Время Станиславовна звенела бокалами из хрусталя, держась у серванта емко, как стена дыма, и улыбалась лихо, единодушно, – настоящая волчица.

– А кто же еще. Вы есть-то будете?

– Ах ты, чертова сука.


Банка килек улетает в стекло пустого почти серванта и взрывается красным цветом. Кровью маленьких человеческих рыбок они стекают на пол к ногам Времи и ничего собой не представляют больше, только пятна смерти разбегаются по комнате и волочатся лениво тухлым запахом в присутствии ее.

– Не попал.

– А в вас можно ли попасть? Если бы можно было, я бы вас прикончил этой же банкой килек, изрубил бы вас острыми концами и выкинул на балкон замерзать.

– Вы уже резали меня, точнее, себя, а думали, что меня. Ловко! И что вышло?

– Вышло замечательно!

Жа поднял с пола тельца стеклянных рыбешек, сдул с них прозрачную стружку и закинул в рот. Потом поковырялся в ухе от боли, выбил пару пробок и сел на пол подбирать остатки. Было очень вкусно и больно, как при рождении.


– : —

 
«мой бог рыба,
словил – съел,
вымыл трупики костлявые,
кровью умытые,
похоронил
в мусорном ведре,
 
 
как все остальные».
 
12:55

– Ты в порядке? – Асса строго смотрела на малыша глазами недовольной матери, чей ребенок вылил кашу на пол и теперь, довольный, сидит с ложкой в руках, сытый своим поступком.

– Да, очень вкусно, спасибо.

– Ты порезался.

– Где?

– Да вот же, – она указывает на правую руку малыша, из-под рубашки виднеется рана.  Это же не сейчас?

– Это я ставил эксперимент. Неудачный.

– А еще на губах. У тебя кровь. Ты изрезал все губы, дурачок. Как же ты?..

Темные горячие губы ее поцеловали раненые губы малыша, и густонаселенные горем миры в голове его улетучились вместе с яростью переживаний за собственную веру в жизнь, голод и тошнота выветрились, а ее запах остывшего от чувств тела делался для малыша запахом кадила в молитве утерянного в херувимах тела монаха, покрывшегося в страстях мхом и клевером.

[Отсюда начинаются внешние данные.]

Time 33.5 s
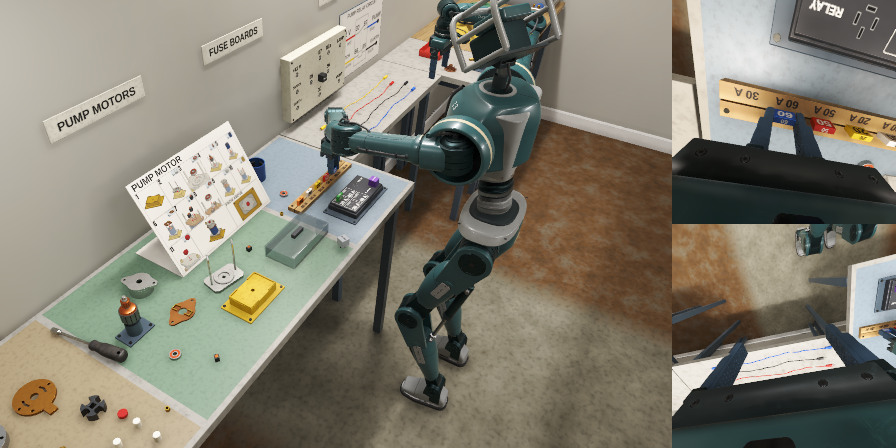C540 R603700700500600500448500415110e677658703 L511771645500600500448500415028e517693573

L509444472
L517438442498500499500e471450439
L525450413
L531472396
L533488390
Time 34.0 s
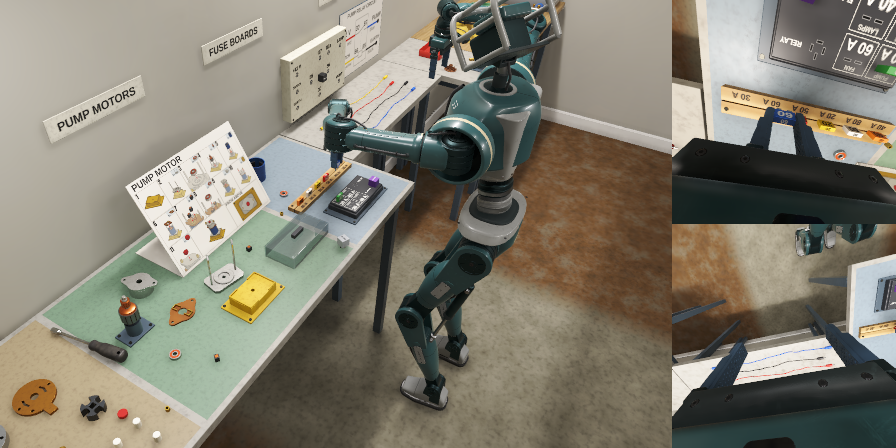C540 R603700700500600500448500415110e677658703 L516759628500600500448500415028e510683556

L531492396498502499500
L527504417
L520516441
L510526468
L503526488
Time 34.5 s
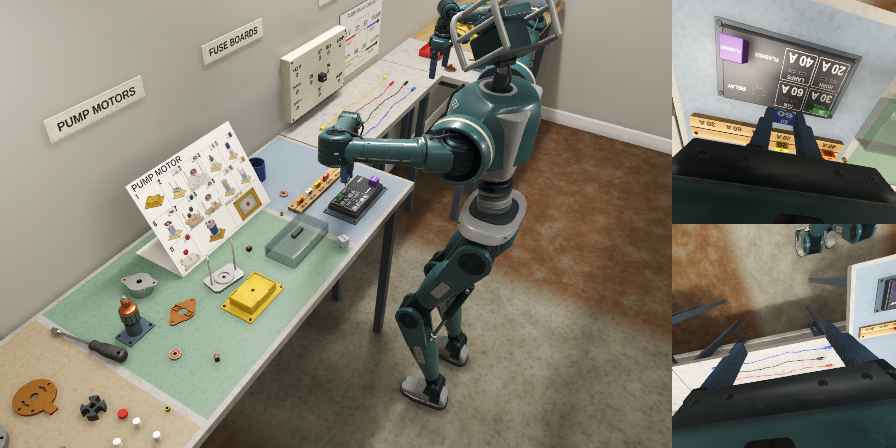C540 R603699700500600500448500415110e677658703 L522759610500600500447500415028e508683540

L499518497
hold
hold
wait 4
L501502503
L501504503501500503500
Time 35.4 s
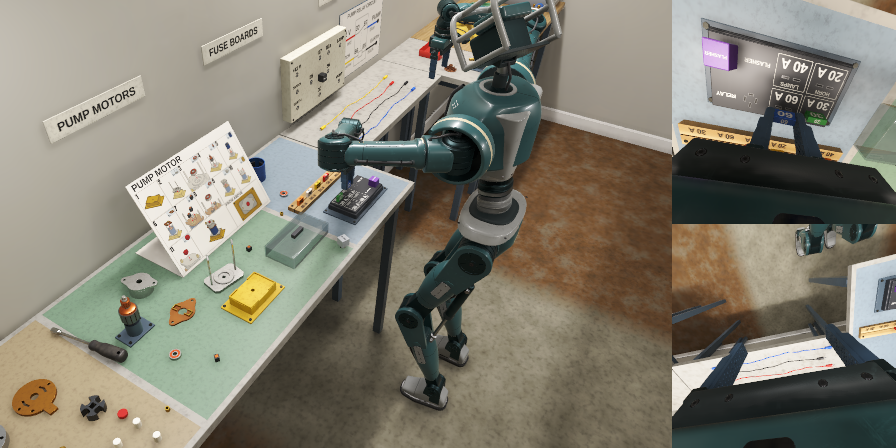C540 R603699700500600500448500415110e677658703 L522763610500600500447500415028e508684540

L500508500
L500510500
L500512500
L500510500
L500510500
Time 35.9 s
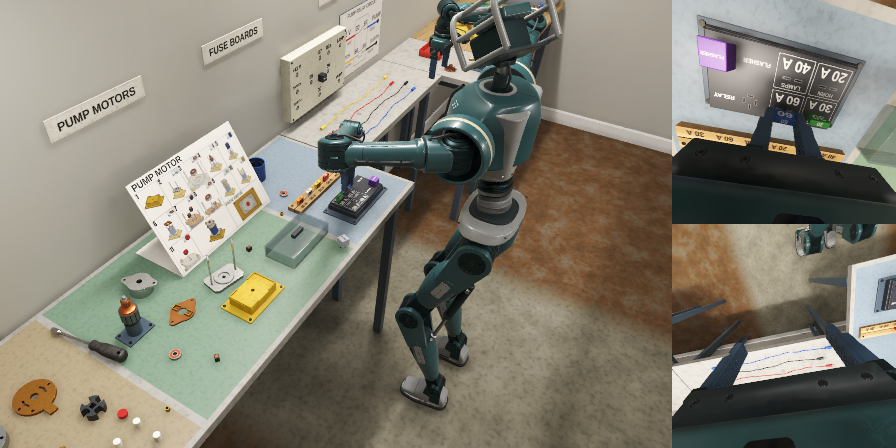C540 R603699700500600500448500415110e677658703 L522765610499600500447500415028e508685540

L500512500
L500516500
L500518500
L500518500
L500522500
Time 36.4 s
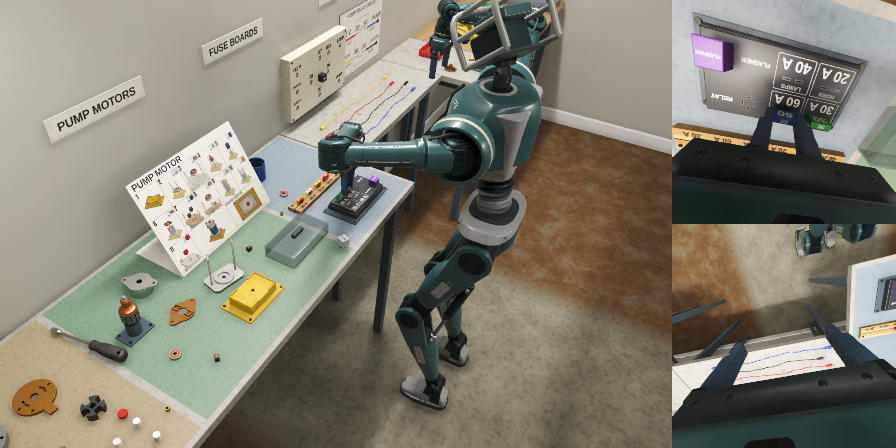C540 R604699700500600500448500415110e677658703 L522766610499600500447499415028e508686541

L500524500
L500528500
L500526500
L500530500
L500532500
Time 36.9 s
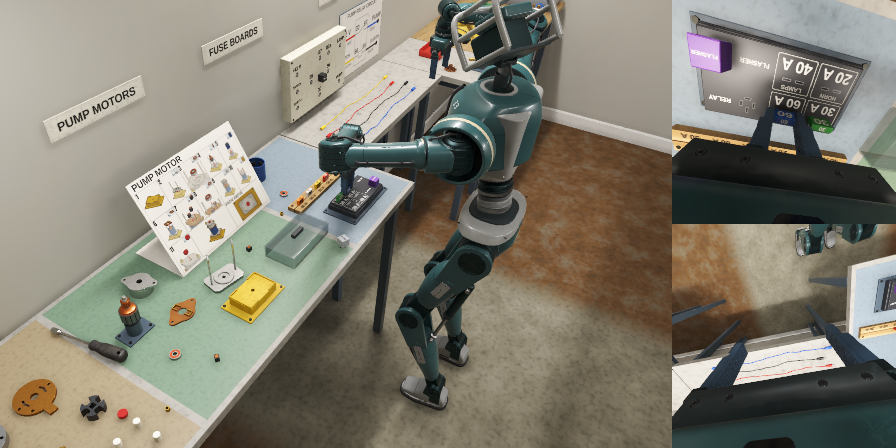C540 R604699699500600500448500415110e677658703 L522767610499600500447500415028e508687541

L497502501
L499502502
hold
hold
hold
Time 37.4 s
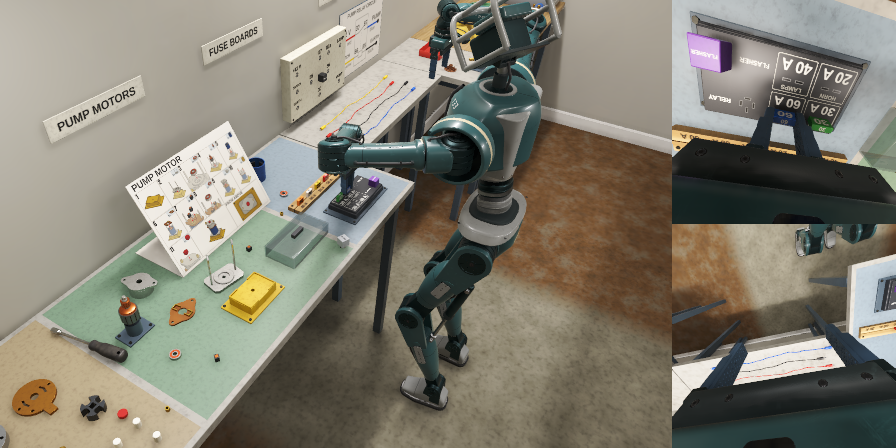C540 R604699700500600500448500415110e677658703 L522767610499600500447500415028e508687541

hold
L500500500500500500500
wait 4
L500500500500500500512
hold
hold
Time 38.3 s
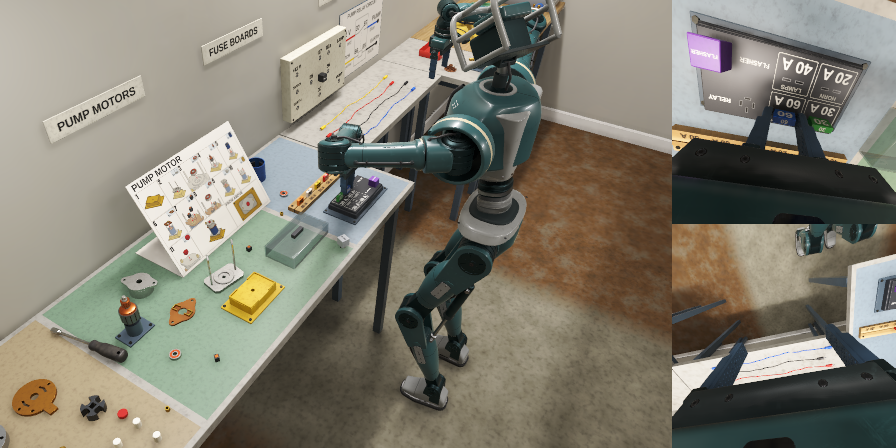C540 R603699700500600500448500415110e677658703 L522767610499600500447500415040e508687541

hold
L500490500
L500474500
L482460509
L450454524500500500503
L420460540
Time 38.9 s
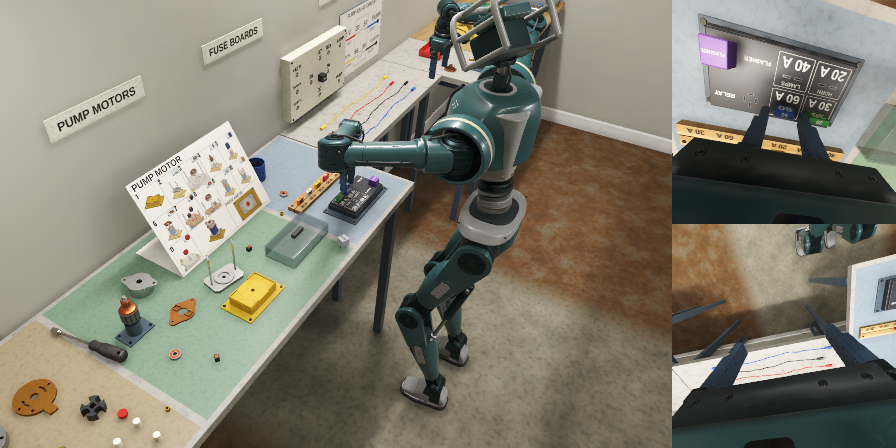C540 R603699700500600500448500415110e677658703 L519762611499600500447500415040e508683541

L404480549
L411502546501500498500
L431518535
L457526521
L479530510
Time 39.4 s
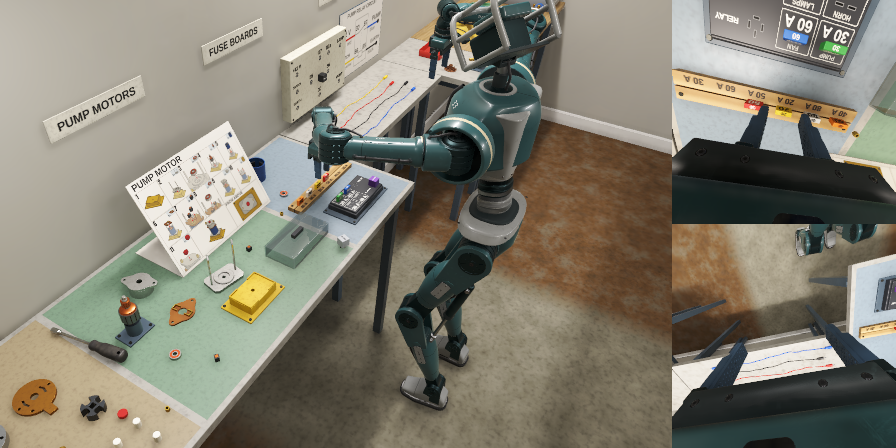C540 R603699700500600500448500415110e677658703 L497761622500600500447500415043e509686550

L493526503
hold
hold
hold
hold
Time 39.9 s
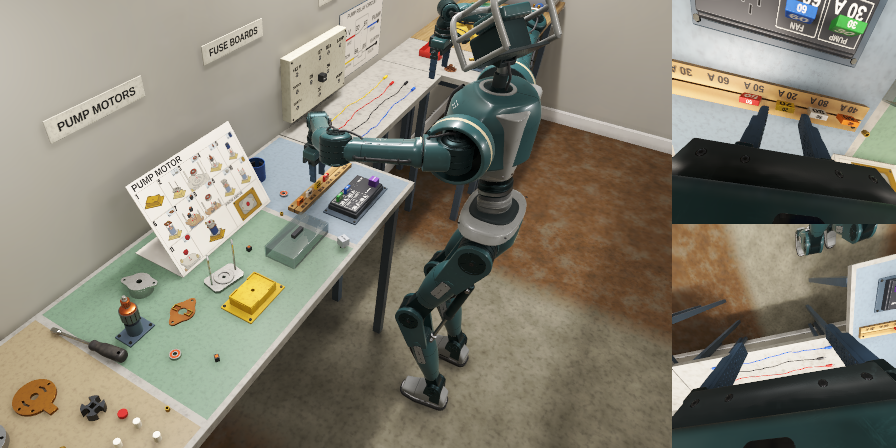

– Как же вы красивы, как песнь ангелов в электричке на Москву. Как же вы терпеливы и сухи, как летняя ночь. Странные игры, не так ли? – Время Станиславовна подходит ближе, почти впритык, и проводит языком по щеке Ассы, целует ее в густые волосы и плюется в сторону. – Она чудо. Я бы ее любила, но нельзя.

– А я бы вас удушил, но тоже нельзя, – шепчет малыш Жа.

– Что? – волнуется Асса.

– Все хорошо.

– У тебя кровь на вкус как молоко. Как мамино молоко из груди. Молоко моей мертвой матери, понимаешь?

– Поцелуй меня еще.

– А где твоя мать, Жа? Где же она? Почему ты не видишься с ней? – Асса вытирала свои губы рукавом белой рубашки. Жа смотрел на ее рукав с горьким комом в горле. Ему было жаль видеть, как белое становится бурым.

– Она позабыла о том, что у нее есть сын. Я не хочу ей напоминать, память хуже ада.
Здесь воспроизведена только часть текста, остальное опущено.